While treatment factors altered infection in Ae. albopictus, we did not observe effects on Ae. aegypti DENV-1 infection, suggesting that the stress of larval treatments used in our study may have been enough to influence Ae. aegypti development time to pupation but not infection barriers such as immune system function. Alto et al. (2008) also documented species-specific differences in effects of larval competition on DENV-2 infection rates in Ae. aegypti and Ae. albopictus. Specifically, they found that larval competition enhanced components of vector competence in Ae. albopictus, but not Ae. aegypti. While the reasons for differences between the two Aedes species in response to larval treatments are unknown, proposed explanations are species-specific differences in immune function and arbovirus infection barriers that may be differentially affected by the larval environment (Alto al. 2008). Together the results indicate that larval environmental conditions, such as the interaction between temperature and food availability or competition, may have a stronger impact on Ae. albopictus compared with Ae. aegypti for dengue viruses (Alto et al. 2008).

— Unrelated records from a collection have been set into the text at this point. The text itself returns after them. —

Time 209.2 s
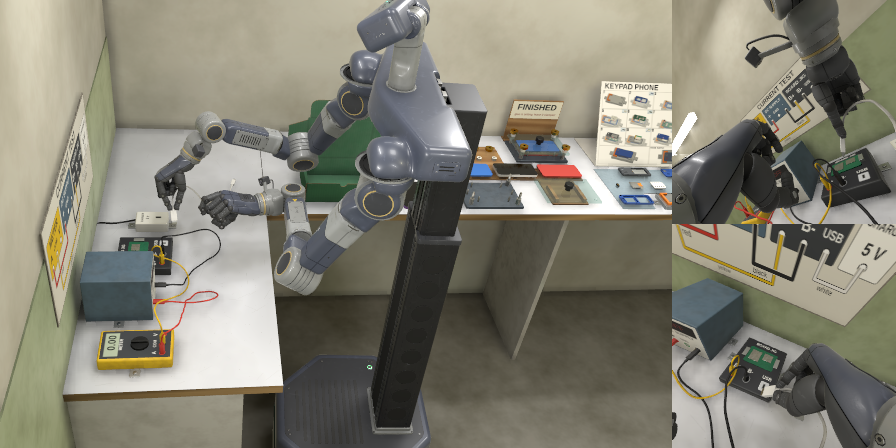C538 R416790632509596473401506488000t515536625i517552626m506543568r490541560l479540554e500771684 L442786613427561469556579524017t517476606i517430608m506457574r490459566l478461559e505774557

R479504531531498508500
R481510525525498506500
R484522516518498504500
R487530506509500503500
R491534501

To our knowledge, our study is the first to examine the effects of the larval environment on DENV vertical transmission in mosquitoes. Though there was no effect of larval treatments on DENV-1 titer and vertical transmission, we demonstrated that vertical transmission rates of up to 15.6 and 24.1% are possible in Ae. aegypti and Ae. albopictus mosquitoes, respectively. Using a mathematical modeling approach, Adams and Boots (2010) suggest that a DENV vertical infection rate of 5% can lead to local survival of the virus in between outbreaks for a matter of months, and they define vertical infection rate as vertical transmission rate (the proportion of infected females that infect at least one of their progeny) × filial infection rate (the proportion of the progeny of an infected female that are infected given that vertical transmission occurred; Adams and Boots 2010). Additionally, these authors suggest that a DENV vertical infection rate of 10% may allow DENV to survive locally in the environment for up to two years in between outbreaks. In context of a vertical infection rate of 5% suggested by Adams and Boots (2010), if the filial infection rates exceed 25% in Ae. albopictus, then the vertical transmission rate of 24.1% in Ae. albopictus documented in our study could lead to the persistence of DENV for months between outbreaks (Adams and Boots 2010). Also, if filial infection rates exceed 35% in Ae. aegypti, then the vertical transmission rate of 15.6% in Ae. aegypti documented in our study could lead to the persistence of DENV for months between outbreaks. However, because we pooled the progeny from each P1 female and did not test each offspring separately for DENV, we cannot determine the actual filial infection rates for the progeny of each female. Filial infection rates have been found to be lower than rates suggested for the persistence of dengue viruses between outbreaks based on models by Adams and Boots (2010) (Ae. albopictus OAHU strain and DENV-1 Fiji strain, 0.4–5%, Shroyer 1990; DENV-1 Jamaican strain, 1.4–17.4%, Bosio et al. 1992; Ae aegypti and DENV-2 16681 from Thailand, 1.4-3.7%, Wasinpiyamongkol et al. 2003), bringing into question the importance that vertical transmission plays in the persistence of DENV-1.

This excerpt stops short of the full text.